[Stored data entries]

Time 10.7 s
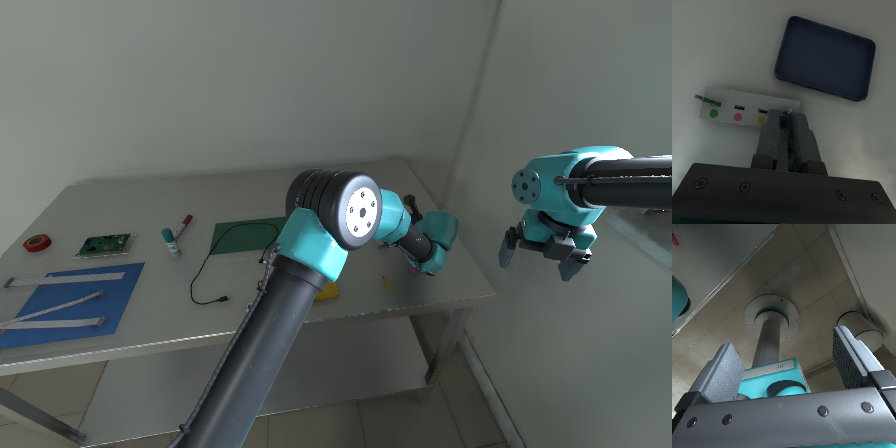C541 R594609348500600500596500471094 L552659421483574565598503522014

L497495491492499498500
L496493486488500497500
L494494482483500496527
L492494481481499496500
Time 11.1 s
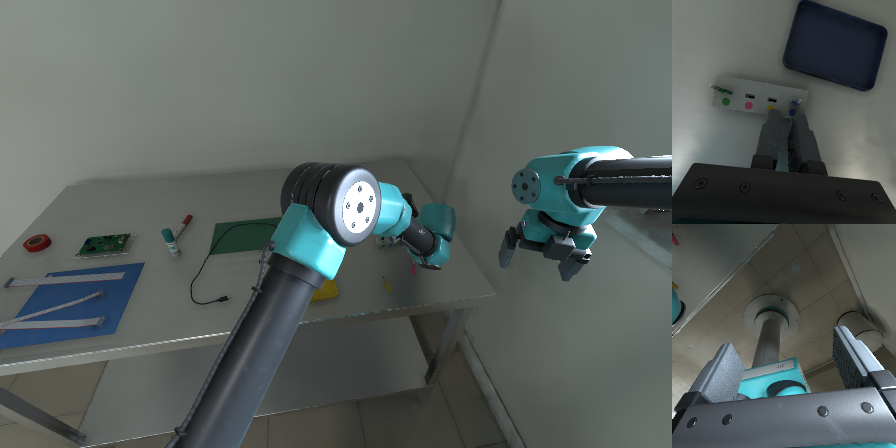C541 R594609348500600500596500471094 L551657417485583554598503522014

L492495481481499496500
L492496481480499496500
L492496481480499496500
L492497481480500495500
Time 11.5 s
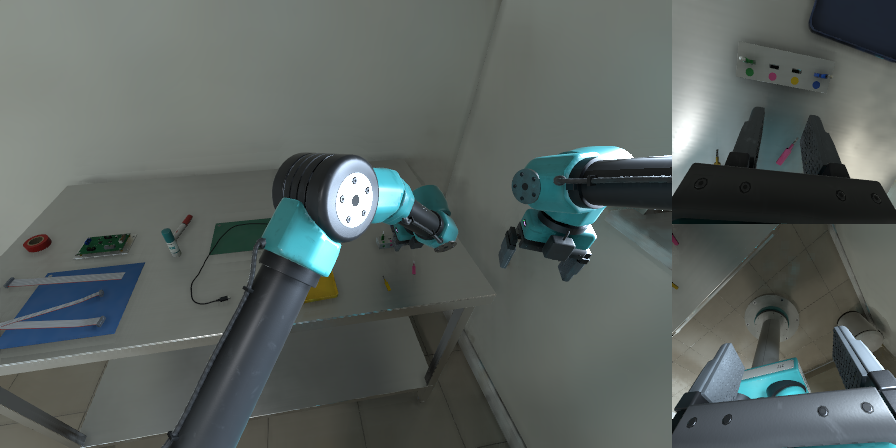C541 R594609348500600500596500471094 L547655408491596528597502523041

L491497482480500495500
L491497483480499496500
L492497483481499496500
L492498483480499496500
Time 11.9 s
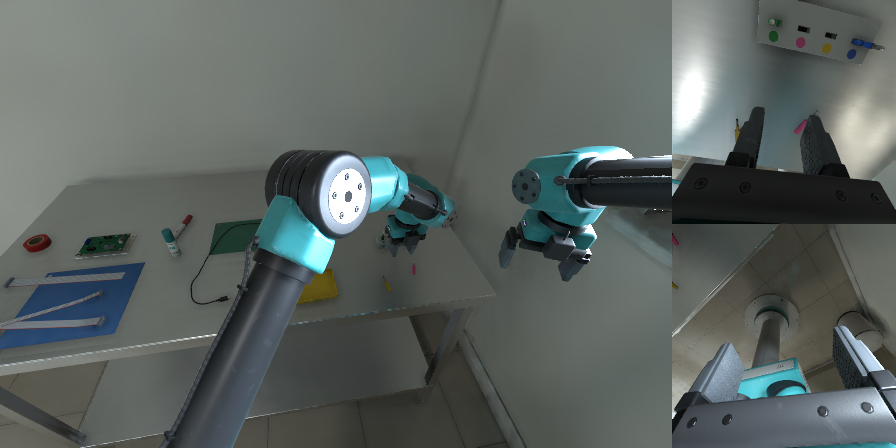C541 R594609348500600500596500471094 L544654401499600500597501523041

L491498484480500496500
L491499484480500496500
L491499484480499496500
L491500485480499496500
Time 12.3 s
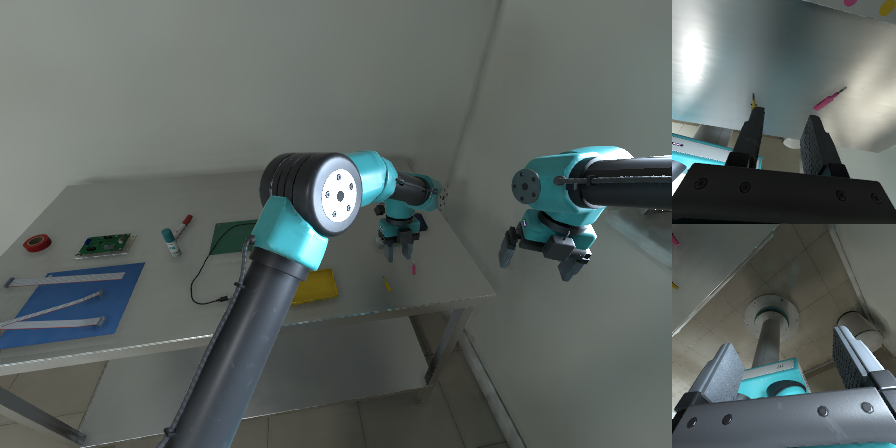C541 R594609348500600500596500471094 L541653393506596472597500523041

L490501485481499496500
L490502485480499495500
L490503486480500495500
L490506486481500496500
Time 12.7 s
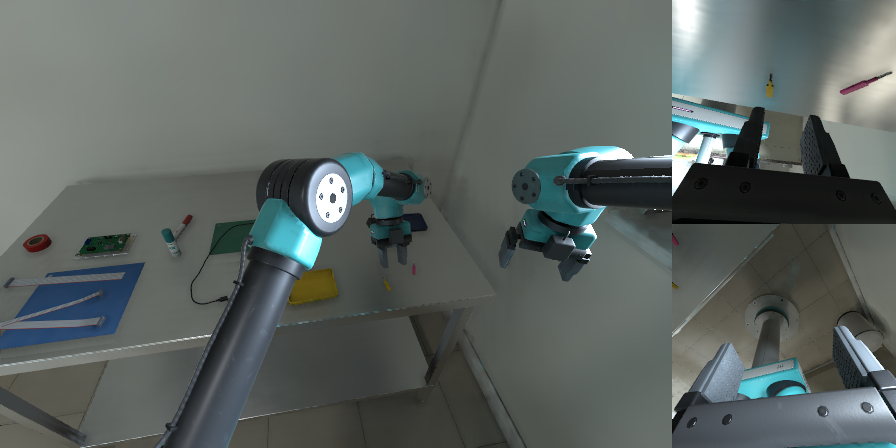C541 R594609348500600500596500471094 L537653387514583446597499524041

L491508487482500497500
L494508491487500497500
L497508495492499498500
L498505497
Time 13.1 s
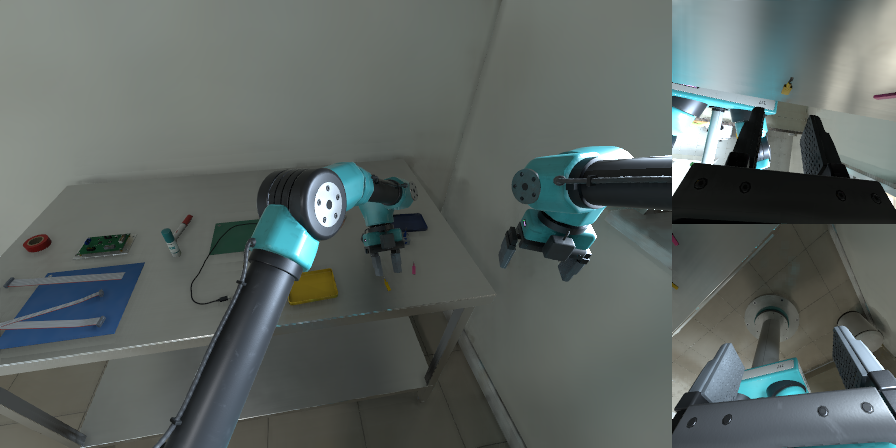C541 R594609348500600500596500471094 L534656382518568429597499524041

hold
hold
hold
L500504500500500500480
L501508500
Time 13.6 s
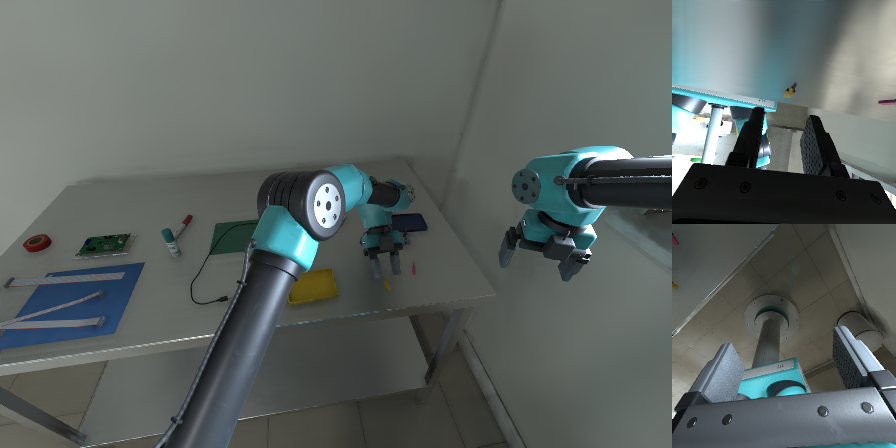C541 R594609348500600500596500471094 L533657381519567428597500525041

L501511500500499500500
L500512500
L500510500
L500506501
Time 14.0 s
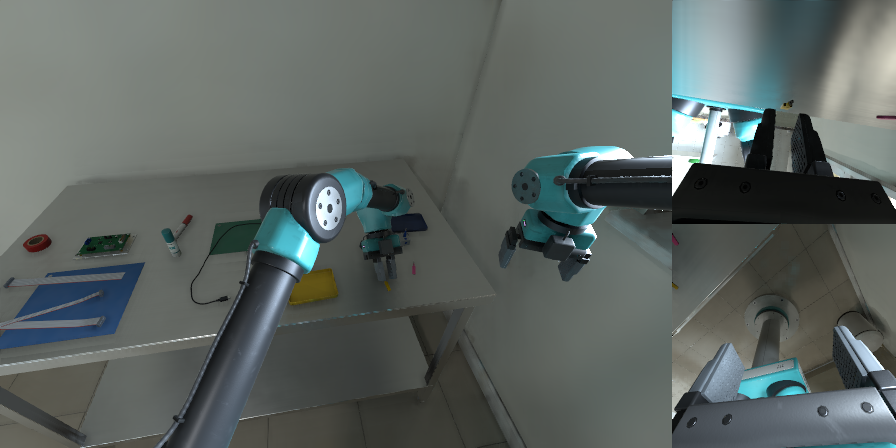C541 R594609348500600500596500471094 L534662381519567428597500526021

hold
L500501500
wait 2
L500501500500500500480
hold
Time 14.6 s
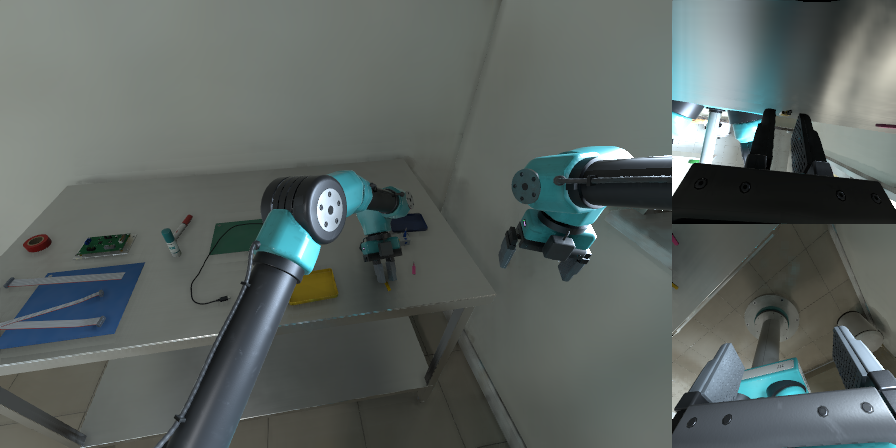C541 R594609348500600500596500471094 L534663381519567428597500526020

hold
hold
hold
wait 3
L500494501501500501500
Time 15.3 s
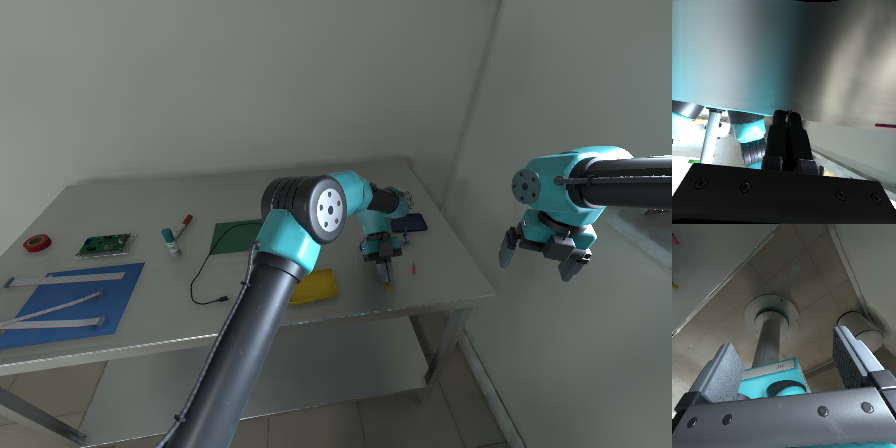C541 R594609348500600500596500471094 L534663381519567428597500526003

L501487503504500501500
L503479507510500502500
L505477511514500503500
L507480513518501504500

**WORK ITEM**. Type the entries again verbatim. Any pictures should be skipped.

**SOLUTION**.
Time 10.7 s
C541 R594609348500600500596500471094 L552659421483574565598503522014

L497495491492499498500
L496493486488500497500
L494494482483500496527
L492494481481499496500
Time 11.1 s
C541 R594609348500600500596500471094 L551657417485583554598503522014

L492495481481499496500
L492496481480499496500
L492496481480499496500
L492497481480500495500
Time 11.5 s
C541 R594609348500600500596500471094 L547655408491596528597502523041

L491497482480500495500
L491497483480499496500
L492497483481499496500
L492498483480499496500
Time 11.9 s
C541 R594609348500600500596500471094 L544654401499600500597501523041

L491498484480500496500
L491499484480500496500
L491499484480499496500
L491500485480499496500
Time 12.3 s
C541 R594609348500600500596500471094 L541653393506596472597500523041

L490501485481499496500
L490502485480499495500
L490503486480500495500
L490506486481500496500
Time 12.7 s
C541 R594609348500600500596500471094 L537653387514583446597499524041

L491508487482500497500
L494508491487500497500
L497508495492499498500
L498505497
Time 13.1 s
C541 R594609348500600500596500471094 L534656382518568429597499524041

hold
hold
hold
L500504500500500500480
L501508500
Time 13.6 s
C541 R594609348500600500596500471094 L533657381519567428597500525041

L501511500500499500500
L500512500
L500510500
L500506501
Time 14.0 s
C541 R594609348500600500596500471094 L534662381519567428597500526021

hold
L500501500
wait 2
L500501500500500500480
hold
Time 14.6 s
C541 R594609348500600500596500471094 L534663381519567428597500526020

hold
hold
hold
wait 3
L500494501501500501500
Time 15.3 s
C541 R594609348500600500596500471094 L534663381519567428597500526003

L501487503504500501500
L503479507510500502500
L505477511514500503500
L507480513518501504500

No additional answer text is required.